When one of the people who was carrying drugs got busted, he had my phone number. I was 39 years old, and I became officially a part of the drug conspiracy arrest.

They labeled me as the queenpin, but I didn't have the money they thought I had. My house was a little bit under $100,000, and I was paying notes on a car. But they have to label somebody and the one who goes to trial is going to always be labeled because the others are going to take a plea deal. I didn't know anything about the criminal justice system or how conspiracy worked.

When I was sentenced to life imprisonment, I was shocked. There was no violence in my case. I never sold or used drugs. The drugs that I was charged for were drugs that were testified to but were never seized.

Finding my voice in prison

When I went to prison, I made myself very educated. I wanted to know how in the world I could receive such a sentence. I made the decision that I was still going to live life and impact my prison community.

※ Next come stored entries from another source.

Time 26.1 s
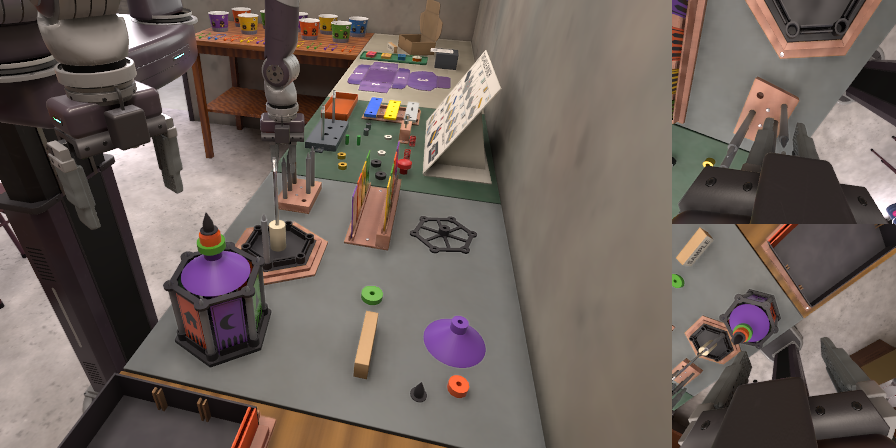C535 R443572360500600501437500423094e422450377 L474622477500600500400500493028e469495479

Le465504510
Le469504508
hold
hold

It was a dark place, but the women became my family. I'd applied for clemency numerous times but was denied. I lost both my parents and my older sister while I was in prison, but I couldn't go to the funerals. But I'd made a decision to never lose hope. My release date would only be by death, but I believed I would go home.

I started writing plays to get women involved, and I became an advocate for the women in prison. I'd only been in prison one year when I was able to change the education system of our prison: Women with long sentences were not allowed to participate in certain vocational classes that were intended for women who were being released into the world soon, but I fought to get that policy changed.

My argument was: How do you tell a woman not to hope? How do you tell a woman not to prepare for a future?

Kim Kardashian became aware of my issue because I started giving talks from prison. I think when I looked into the camera as though I were talking directly to the audience, my genuineness came through. I wasn't a stereotype of what a prisoner was. I was a regular woman who'd just become a great-grandmother. I hadn't even committed the worst crime. Many people told me they felt my heart.

A free woman

After serving 21 years in 2018, I was granted clemency and released from prison. I walked out, and it was crazy. It sounded like an earthquake. Every woman on the compound was locked in, but they were beating on the windows and stomping their feet, screaming, "Ms. Alice, don't forget about us."

I didn't show it, but it was so scary. I didn't know nothing. Here was the internet, FaceTime, and Facebook. I didn't even know who Kim Kardashian was. I jumped when I got in the car and heard a stranger's voice — turned out it was Siri giving my daughter directions.

At first, I had nightmares. I'd wake up and instead of a bunk bed, I'd see a ceiling over my head, and that would calm me down.

But I could never get the image of the women in prison out of my head. I knew I wouldn't stop fighting for them. As soon as I hit the ground, I hit the ground running. I hadn't even been at home one weekend before I was traveling, calling for an end to mandatory sentencing and seeking a real change to the criminal justice system.

I didn't want there to be another Alice Johnson. I was a broken woman when I went in, and I came out free. I was already free before they set me free. I came out a woman who had faced my past and my fears, and I'm ready for what's next.